I adored when Sherlock said he hates Magnusson because he preys on people who are different. Right there I felt like Sherlock finally identified with The Different, perhaps as asexual. He certainly had touched a nerve.
For the first time in the shows, I had a few moments when Martin and Ben seemed like they were acting and not channeling the characters. Mostly it was Martin, surprisingly, as he is usually so effortlessly excellent. It must have been the writing. When he was warning Mycroft, who was pressed up against the door jamb, to shut up because his brother might break him, that felt off, forced. In the bomb scene Martin also seemed false here and there. Benedict managed to stay inside the lines, even if he made some weird choices, but it must have been the writing stretching their ability to find the characters they'd known all along. The bomb scene was quite a stretch with Sherlock compressing time for his own expediency and forcing feelings out of John so they could just get back to working together, already. It was still very touching, if giddy.
Overall, I don't care. It was awesome, in that I was literally awed at times, so I'm just happy to be here in their presence again. There were a million ways the writers could have played it, this was just one way, and that's what fanfic is for.

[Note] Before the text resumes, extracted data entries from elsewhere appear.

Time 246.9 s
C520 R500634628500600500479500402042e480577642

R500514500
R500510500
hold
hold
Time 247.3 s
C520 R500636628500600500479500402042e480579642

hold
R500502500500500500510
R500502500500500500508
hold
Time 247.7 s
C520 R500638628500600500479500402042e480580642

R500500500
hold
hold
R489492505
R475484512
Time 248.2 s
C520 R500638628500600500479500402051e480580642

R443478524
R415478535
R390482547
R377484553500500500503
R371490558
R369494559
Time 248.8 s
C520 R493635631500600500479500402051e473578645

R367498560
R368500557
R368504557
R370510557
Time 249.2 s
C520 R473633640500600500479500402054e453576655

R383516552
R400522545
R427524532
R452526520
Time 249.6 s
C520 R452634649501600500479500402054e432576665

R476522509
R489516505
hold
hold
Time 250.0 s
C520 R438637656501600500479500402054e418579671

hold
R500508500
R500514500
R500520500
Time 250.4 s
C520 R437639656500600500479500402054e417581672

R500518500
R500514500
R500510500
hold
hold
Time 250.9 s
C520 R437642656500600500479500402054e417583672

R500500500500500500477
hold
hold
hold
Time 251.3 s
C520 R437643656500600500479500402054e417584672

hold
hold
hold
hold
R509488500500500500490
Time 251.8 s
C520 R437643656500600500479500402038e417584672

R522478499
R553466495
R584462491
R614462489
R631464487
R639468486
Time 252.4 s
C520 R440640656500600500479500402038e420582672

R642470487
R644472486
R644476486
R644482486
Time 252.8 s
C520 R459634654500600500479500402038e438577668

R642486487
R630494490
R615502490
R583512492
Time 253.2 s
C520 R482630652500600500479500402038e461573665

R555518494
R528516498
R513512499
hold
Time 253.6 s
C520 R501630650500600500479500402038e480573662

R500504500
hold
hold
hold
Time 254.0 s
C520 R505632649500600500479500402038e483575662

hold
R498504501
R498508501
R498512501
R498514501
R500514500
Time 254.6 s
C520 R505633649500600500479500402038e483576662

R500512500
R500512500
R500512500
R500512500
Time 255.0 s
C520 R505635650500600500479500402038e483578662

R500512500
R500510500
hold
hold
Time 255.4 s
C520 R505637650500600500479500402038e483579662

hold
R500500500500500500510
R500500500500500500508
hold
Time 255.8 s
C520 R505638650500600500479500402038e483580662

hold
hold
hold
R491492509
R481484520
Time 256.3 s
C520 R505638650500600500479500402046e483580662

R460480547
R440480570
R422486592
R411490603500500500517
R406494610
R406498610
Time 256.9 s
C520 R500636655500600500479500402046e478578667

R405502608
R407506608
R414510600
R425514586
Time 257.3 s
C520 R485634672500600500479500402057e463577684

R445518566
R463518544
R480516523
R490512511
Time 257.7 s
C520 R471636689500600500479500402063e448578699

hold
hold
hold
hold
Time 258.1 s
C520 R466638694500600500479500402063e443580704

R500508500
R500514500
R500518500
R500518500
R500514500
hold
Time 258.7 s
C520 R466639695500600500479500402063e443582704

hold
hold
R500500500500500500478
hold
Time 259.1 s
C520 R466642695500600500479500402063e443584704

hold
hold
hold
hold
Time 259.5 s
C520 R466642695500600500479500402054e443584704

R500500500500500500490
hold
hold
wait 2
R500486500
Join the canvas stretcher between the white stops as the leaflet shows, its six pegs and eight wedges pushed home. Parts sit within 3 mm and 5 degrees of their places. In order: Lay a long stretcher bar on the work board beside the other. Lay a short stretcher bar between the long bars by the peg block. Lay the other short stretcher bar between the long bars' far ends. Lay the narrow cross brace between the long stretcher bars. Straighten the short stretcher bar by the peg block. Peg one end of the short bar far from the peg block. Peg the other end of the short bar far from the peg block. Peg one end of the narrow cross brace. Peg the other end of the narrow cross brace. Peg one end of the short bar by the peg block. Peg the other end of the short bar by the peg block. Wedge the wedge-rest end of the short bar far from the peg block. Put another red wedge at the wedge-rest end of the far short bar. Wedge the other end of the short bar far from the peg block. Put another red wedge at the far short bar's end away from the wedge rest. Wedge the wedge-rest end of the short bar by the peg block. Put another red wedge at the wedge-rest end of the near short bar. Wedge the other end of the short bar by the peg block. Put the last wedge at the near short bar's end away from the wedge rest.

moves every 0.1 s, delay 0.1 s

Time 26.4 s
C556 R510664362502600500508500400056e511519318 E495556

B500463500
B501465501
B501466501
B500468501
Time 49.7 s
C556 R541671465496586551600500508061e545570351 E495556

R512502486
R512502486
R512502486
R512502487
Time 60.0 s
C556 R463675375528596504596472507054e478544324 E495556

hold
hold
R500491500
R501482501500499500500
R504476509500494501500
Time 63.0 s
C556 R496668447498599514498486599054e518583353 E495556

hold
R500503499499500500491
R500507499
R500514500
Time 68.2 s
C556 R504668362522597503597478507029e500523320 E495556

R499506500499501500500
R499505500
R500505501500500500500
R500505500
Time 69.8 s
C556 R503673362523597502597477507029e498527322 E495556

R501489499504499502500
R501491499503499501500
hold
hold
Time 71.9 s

Yes, my absolute favorite ten minutes of the entire series is the stag night. I could cry with happiness for that. Mostly, it was the repeated message that Sherlock was getting that relationships change everything and he is screwed that hurt so much. Mrs. Hudson's chief bridesmaid left, John is leaving, men don't call. When Tessa tells a drunken Sherlock how her ghost never called and Sherlock was so upset and empathetic for her (that FACE), my heart broke for him. And I laughed very hard. With what someone dubbed 'Silence is not My Division' Lestrade yelling in the cell wrapping up the perfect night of OOC-ness, I could have died happy right then.
"Am I the current King of England?" will reign as my favorite all-time line, I think. Ben delivered that perfectly.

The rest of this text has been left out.